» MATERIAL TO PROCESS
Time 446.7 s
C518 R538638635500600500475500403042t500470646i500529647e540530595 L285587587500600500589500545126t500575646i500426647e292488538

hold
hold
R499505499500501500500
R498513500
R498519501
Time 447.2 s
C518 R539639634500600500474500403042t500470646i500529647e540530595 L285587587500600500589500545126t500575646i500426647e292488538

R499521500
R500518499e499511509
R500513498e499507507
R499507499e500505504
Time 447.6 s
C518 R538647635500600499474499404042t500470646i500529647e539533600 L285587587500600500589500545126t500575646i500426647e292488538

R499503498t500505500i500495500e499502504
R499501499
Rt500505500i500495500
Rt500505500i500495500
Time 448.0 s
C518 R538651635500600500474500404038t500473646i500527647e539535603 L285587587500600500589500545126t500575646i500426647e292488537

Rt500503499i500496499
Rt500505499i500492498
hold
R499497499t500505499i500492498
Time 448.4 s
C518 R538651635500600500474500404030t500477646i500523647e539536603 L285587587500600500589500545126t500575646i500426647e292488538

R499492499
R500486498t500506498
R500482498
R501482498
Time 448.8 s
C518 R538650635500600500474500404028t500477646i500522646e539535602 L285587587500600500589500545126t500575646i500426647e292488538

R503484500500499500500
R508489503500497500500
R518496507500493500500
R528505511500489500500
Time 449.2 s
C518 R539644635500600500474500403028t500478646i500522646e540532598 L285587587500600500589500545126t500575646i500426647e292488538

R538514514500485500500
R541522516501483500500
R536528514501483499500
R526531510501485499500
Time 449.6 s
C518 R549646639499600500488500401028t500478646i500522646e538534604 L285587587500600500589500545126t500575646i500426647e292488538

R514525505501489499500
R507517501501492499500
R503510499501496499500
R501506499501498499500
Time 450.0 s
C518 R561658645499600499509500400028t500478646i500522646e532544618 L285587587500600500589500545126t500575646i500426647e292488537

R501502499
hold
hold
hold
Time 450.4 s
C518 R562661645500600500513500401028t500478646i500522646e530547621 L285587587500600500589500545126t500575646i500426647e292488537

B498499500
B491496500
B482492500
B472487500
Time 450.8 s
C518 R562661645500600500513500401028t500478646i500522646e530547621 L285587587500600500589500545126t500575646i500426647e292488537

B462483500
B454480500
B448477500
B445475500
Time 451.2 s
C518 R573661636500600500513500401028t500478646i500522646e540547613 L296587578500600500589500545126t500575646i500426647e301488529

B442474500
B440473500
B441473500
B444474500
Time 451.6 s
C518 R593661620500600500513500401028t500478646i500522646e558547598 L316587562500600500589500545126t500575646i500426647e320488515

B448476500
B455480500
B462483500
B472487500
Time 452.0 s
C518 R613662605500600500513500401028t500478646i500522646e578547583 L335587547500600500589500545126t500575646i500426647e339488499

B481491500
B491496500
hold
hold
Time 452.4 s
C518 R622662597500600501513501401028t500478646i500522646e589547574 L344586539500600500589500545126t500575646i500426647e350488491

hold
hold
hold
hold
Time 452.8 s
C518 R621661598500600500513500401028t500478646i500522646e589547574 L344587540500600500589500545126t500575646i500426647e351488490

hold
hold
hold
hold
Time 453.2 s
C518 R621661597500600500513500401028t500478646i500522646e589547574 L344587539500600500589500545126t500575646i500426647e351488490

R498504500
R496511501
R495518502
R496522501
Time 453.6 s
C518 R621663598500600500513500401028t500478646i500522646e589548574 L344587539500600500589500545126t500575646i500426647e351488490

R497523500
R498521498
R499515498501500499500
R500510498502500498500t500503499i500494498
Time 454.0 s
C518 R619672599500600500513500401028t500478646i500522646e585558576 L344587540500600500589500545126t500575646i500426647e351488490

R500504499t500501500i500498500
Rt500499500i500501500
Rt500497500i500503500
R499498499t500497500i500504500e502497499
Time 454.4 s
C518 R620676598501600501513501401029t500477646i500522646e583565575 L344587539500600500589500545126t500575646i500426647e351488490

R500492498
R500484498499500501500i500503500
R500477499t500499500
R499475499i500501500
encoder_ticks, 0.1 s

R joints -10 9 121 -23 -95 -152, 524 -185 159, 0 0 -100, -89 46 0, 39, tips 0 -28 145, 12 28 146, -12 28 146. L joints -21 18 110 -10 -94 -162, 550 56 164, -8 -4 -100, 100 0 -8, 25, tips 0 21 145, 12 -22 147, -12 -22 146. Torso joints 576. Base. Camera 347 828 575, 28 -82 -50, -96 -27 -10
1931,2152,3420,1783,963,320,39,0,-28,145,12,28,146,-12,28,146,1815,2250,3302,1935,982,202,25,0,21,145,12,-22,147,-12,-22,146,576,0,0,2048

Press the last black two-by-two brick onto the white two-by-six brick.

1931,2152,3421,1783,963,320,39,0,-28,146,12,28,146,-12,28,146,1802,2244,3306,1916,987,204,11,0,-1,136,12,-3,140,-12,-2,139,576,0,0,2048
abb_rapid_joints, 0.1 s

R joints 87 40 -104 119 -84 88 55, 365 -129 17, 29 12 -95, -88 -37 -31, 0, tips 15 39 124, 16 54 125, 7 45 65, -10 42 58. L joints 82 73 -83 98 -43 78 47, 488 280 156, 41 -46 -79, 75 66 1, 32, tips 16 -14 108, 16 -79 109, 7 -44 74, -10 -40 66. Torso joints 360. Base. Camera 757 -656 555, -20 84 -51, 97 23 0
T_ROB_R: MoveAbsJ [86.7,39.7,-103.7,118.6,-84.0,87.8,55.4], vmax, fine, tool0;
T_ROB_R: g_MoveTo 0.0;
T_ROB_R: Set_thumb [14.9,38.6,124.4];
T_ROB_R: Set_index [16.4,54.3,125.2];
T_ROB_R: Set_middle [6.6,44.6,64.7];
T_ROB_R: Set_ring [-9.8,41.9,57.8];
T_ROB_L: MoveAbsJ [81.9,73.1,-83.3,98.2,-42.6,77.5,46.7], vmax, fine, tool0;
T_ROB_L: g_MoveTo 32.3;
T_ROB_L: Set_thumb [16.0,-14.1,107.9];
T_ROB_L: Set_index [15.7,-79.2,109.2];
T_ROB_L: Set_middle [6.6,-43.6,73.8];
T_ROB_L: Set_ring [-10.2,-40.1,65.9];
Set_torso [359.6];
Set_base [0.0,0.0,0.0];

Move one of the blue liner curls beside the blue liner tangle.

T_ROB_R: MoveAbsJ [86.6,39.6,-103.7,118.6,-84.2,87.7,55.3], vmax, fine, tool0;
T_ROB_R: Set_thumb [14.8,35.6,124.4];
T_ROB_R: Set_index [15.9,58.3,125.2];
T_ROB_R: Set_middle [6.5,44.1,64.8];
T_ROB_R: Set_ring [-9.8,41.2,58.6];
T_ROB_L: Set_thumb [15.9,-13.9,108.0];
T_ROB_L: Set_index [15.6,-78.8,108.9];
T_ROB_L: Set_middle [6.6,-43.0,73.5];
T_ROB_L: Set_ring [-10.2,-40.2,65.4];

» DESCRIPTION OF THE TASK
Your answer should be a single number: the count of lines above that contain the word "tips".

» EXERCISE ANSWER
2